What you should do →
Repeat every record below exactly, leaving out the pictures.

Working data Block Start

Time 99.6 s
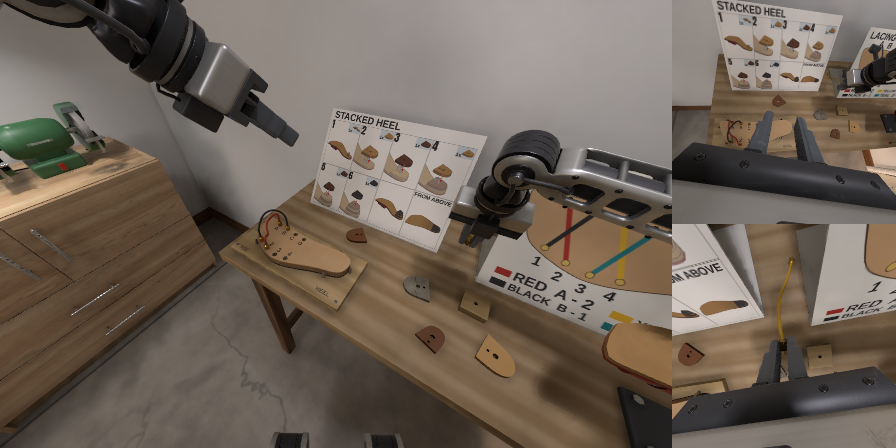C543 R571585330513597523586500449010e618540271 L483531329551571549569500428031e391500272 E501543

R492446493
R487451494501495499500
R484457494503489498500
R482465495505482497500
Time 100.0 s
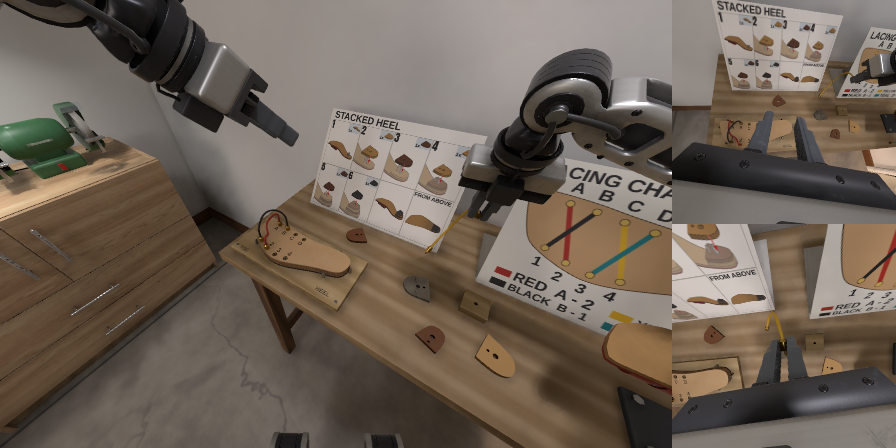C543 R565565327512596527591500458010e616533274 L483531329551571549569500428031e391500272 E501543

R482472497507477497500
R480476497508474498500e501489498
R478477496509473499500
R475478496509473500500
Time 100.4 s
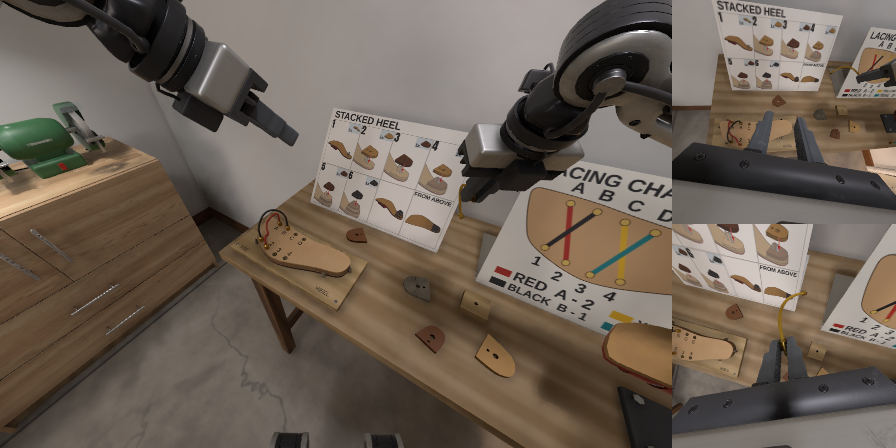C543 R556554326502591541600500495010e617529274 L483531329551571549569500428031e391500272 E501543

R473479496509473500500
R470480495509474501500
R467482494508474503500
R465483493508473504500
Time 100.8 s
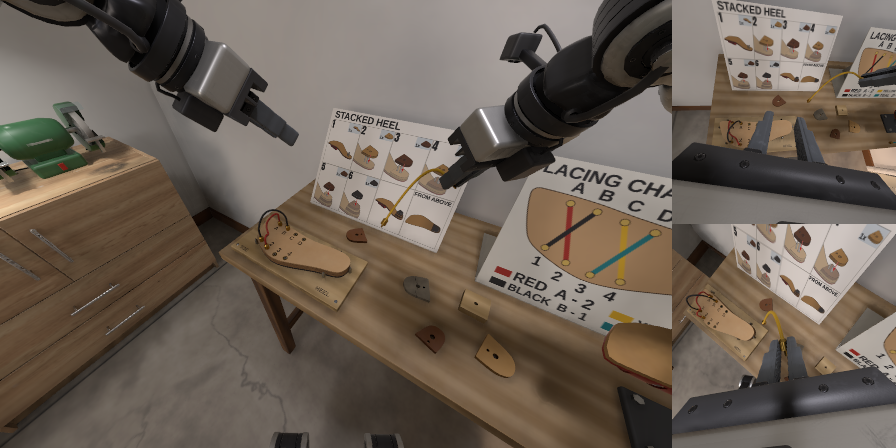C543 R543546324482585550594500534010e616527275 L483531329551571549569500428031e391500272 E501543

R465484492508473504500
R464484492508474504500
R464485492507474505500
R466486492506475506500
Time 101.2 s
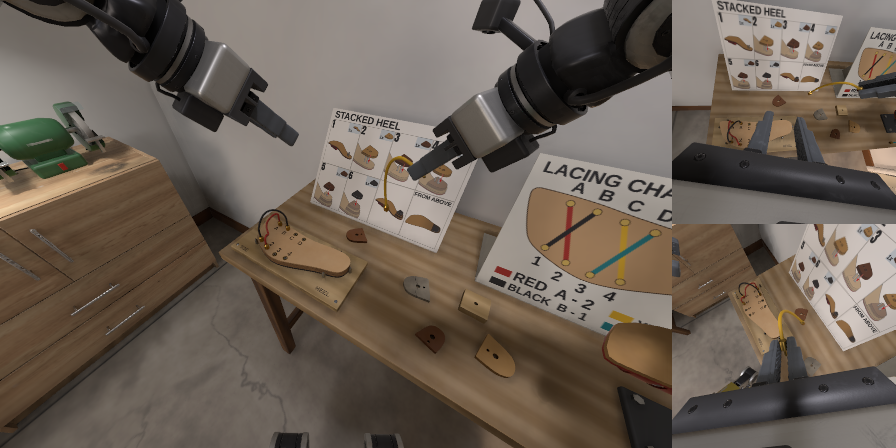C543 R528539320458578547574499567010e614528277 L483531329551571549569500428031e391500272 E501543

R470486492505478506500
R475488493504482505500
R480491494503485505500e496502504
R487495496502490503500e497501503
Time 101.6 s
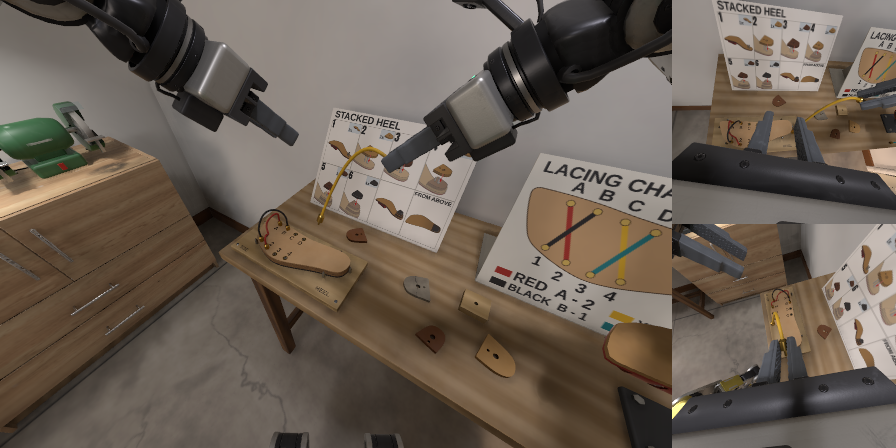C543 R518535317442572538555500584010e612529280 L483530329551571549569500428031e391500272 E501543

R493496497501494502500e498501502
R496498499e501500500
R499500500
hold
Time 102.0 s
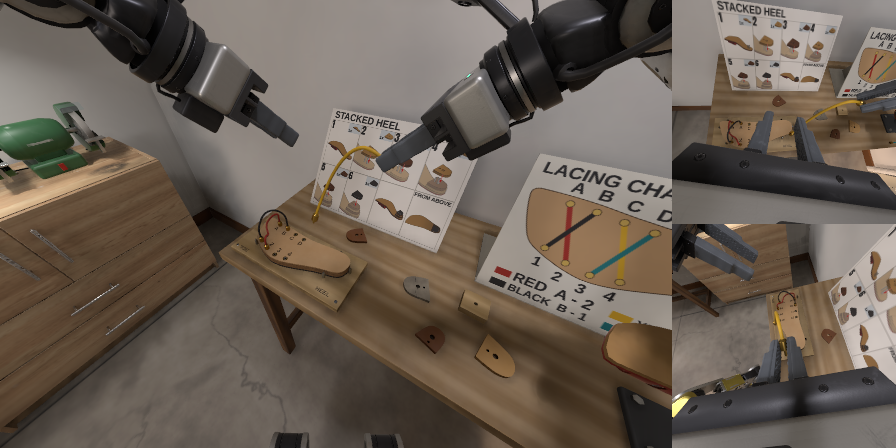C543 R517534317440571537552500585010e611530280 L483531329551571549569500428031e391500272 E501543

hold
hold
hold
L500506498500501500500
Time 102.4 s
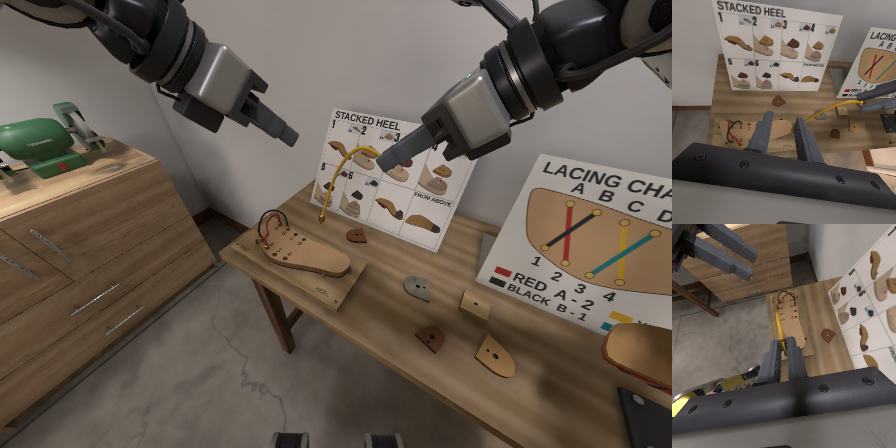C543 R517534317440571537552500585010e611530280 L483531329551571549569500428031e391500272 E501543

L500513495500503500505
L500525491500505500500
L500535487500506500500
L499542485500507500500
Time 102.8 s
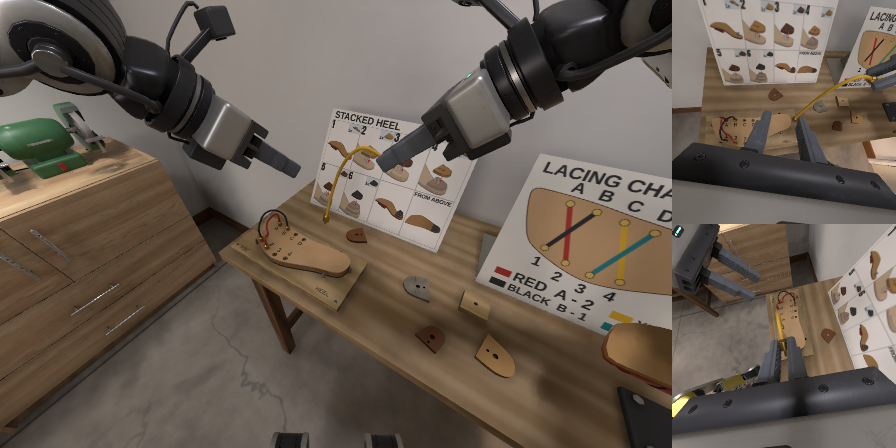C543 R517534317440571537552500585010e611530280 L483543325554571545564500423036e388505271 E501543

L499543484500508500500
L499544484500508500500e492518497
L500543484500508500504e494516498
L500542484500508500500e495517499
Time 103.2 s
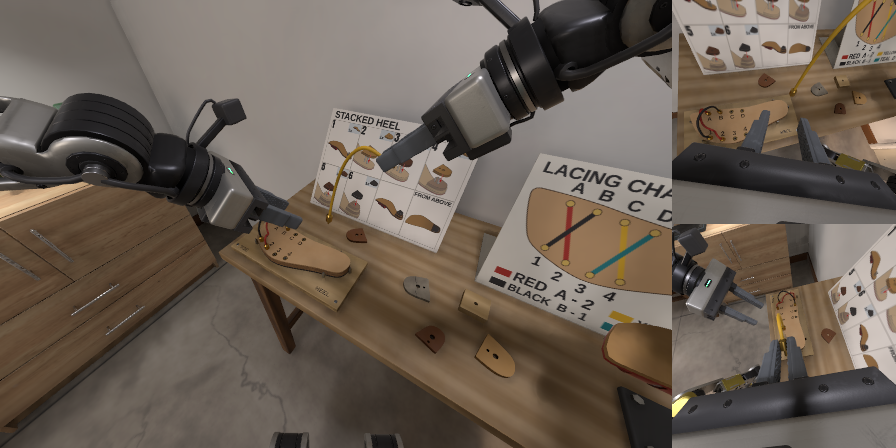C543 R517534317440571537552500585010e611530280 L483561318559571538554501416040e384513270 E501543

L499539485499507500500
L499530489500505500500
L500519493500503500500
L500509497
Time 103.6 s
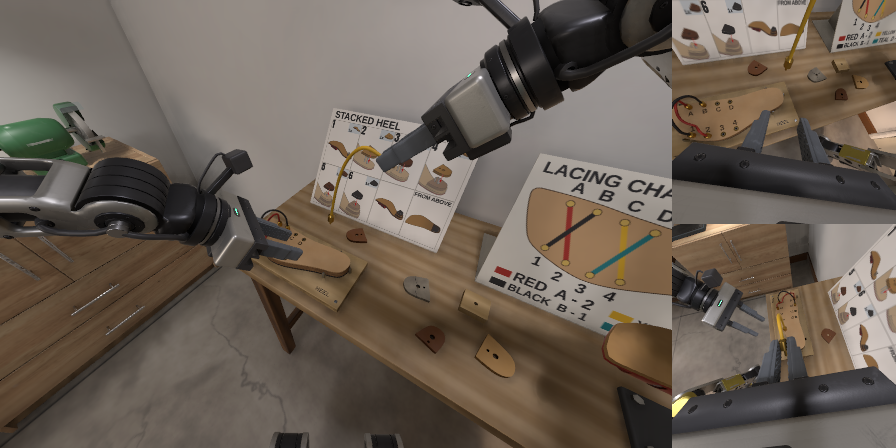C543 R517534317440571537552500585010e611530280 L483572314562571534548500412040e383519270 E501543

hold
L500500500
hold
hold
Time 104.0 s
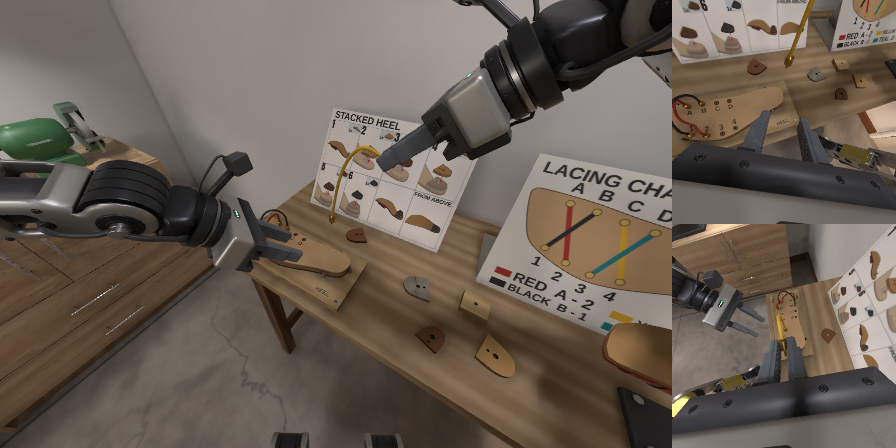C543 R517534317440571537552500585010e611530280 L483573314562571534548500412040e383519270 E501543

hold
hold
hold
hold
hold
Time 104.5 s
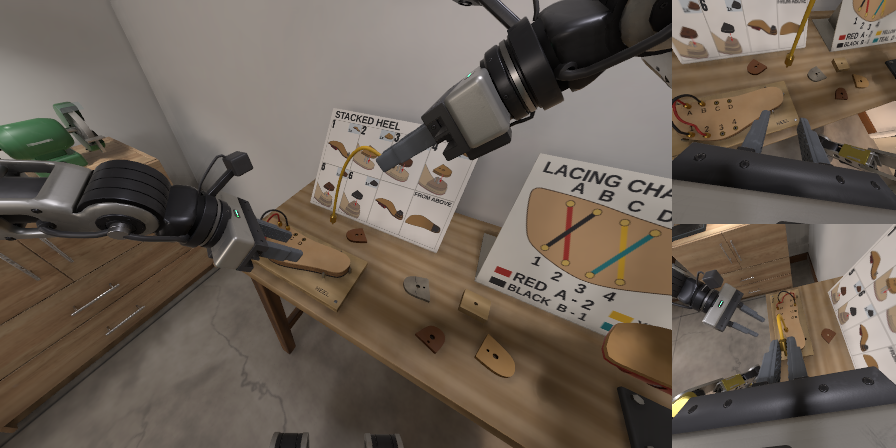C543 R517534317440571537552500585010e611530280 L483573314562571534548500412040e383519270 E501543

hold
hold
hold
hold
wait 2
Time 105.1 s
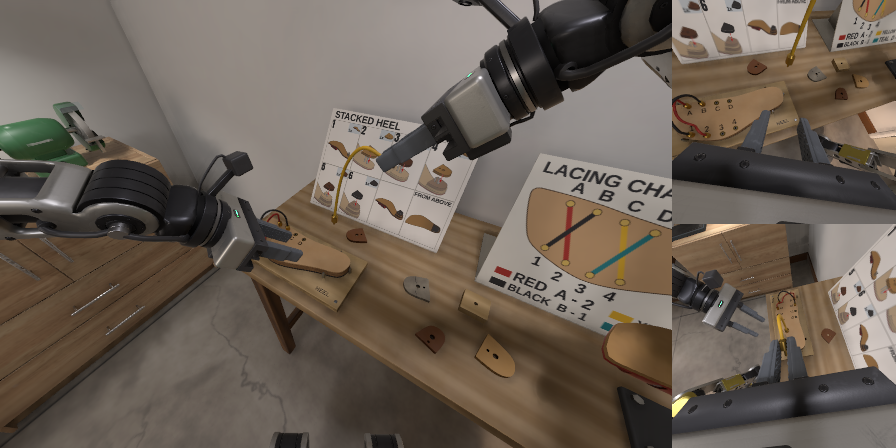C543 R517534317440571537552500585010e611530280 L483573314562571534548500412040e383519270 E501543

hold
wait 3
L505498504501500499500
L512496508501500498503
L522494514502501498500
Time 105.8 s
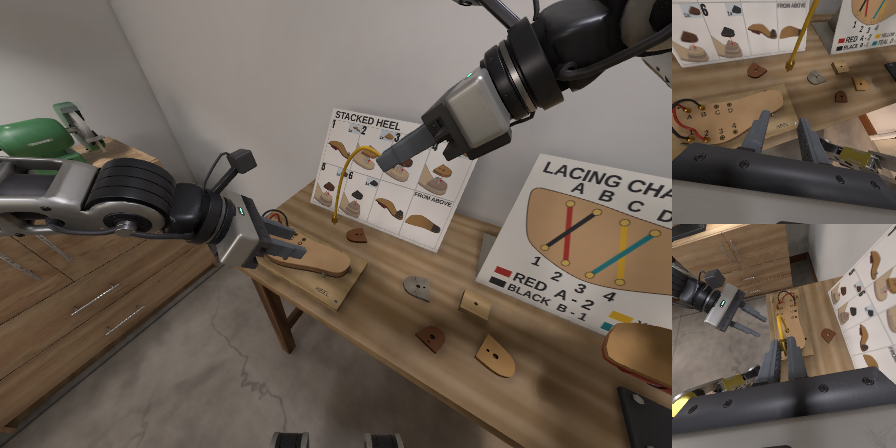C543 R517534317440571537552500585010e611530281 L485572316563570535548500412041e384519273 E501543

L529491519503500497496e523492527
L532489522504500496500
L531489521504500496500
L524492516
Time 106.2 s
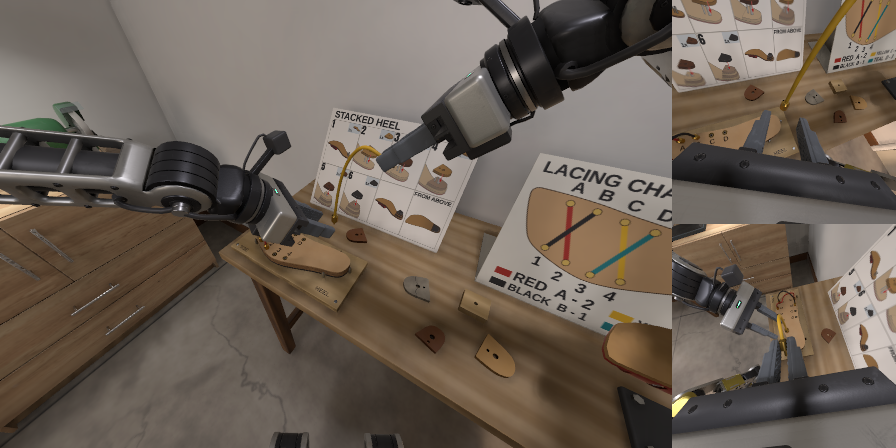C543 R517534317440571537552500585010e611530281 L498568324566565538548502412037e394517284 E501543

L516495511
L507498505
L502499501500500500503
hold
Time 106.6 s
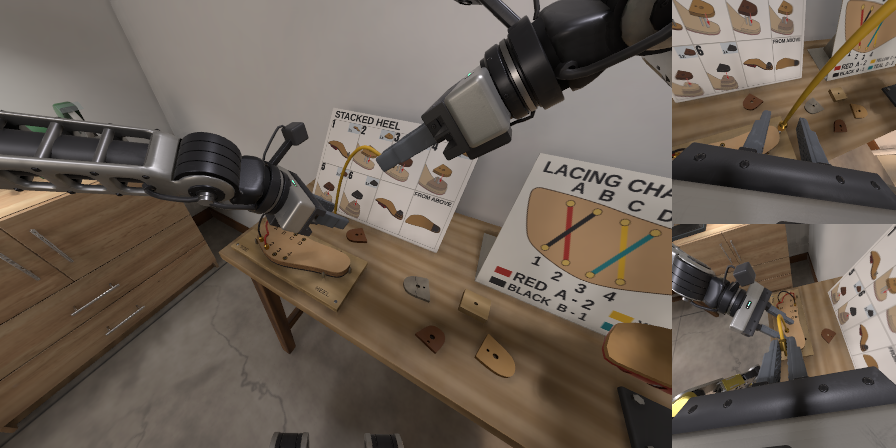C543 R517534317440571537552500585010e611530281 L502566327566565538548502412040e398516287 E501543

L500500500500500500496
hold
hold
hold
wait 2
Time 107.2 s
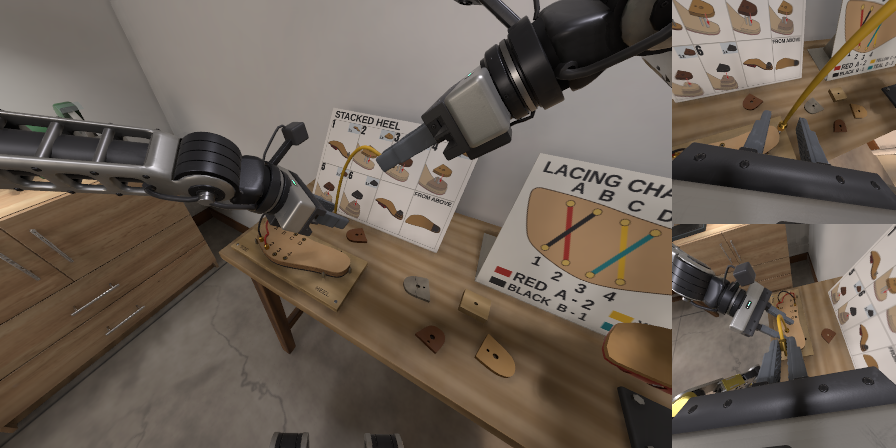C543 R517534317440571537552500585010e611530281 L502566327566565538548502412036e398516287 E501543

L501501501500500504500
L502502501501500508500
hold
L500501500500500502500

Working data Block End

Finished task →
Time 99.6 s
C543 R571585330513597523586500449010e618540271 L483531329551571549569500428031e391500272 E501543

R492446493
R487451494501495499500
R484457494503489498500
R482465495505482497500
Time 100.0 s
C543 R565565327512596527591500458010e616533274 L483531329551571549569500428031e391500272 E501543

R482472497507477497500
R480476497508474498500e501489498
R478477496509473499500
R475478496509473500500
Time 100.4 s
C543 R556554326502591541600500495010e617529274 L483531329551571549569500428031e391500272 E501543

R473479496509473500500
R470480495509474501500
R467482494508474503500
R465483493508473504500
Time 100.8 s
C543 R543546324482585550594500534010e616527275 L483531329551571549569500428031e391500272 E501543

R465484492508473504500
R464484492508474504500
R464485492507474505500
R466486492506475506500
Time 101.2 s
C543 R528539320458578547574499567010e614528277 L483531329551571549569500428031e391500272 E501543

R470486492505478506500
R475488493504482505500
R480491494503485505500e496502504
R487495496502490503500e497501503
Time 101.6 s
C543 R518535317442572538555500584010e612529280 L483530329551571549569500428031e391500272 E501543

R493496497501494502500e498501502
R496498499e501500500
R499500500
hold
Time 102.0 s
C543 R517534317440571537552500585010e611530280 L483531329551571549569500428031e391500272 E501543

hold
hold
hold
L500506498500501500500
Time 102.4 s
C543 R517534317440571537552500585010e611530280 L483531329551571549569500428031e391500272 E501543

L500513495500503500505
L500525491500505500500
L500535487500506500500
L499542485500507500500
Time 102.8 s
C543 R517534317440571537552500585010e611530280 L483543325554571545564500423036e388505271 E501543

L499543484500508500500
L499544484500508500500e492518497
L500543484500508500504e494516498
L500542484500508500500e495517499
Time 103.2 s
C543 R517534317440571537552500585010e611530280 L483561318559571538554501416040e384513270 E501543

L499539485499507500500
L499530489500505500500
L500519493500503500500
L500509497
Time 103.6 s
C543 R517534317440571537552500585010e611530280 L483572314562571534548500412040e383519270 E501543

hold
L500500500
hold
hold
Time 104.0 s
C543 R517534317440571537552500585010e611530280 L483573314562571534548500412040e383519270 E501543

hold
hold
hold
hold
hold
Time 104.5 s
C543 R517534317440571537552500585010e611530280 L483573314562571534548500412040e383519270 E501543

hold
hold
hold
hold
wait 2
Time 105.1 s
C543 R517534317440571537552500585010e611530280 L483573314562571534548500412040e383519270 E501543

hold
wait 3
L505498504501500499500
L512496508501500498503
L522494514502501498500
Time 105.8 s
C543 R517534317440571537552500585010e611530281 L485572316563570535548500412041e384519273 E501543

L529491519503500497496e523492527
L532489522504500496500
L531489521504500496500
L524492516
Time 106.2 s
C543 R517534317440571537552500585010e611530281 L498568324566565538548502412037e394517284 E501543

L516495511
L507498505
L502499501500500500503
hold
Time 106.6 s
C543 R517534317440571537552500585010e611530281 L502566327566565538548502412040e398516287 E501543

L500500500500500500496
hold
hold
hold
wait 2
Time 107.2 s
C543 R517534317440571537552500585010e611530281 L502566327566565538548502412036e398516287 E501543

L501501501500500504500
L502502501501500508500
hold
L500501500500500502500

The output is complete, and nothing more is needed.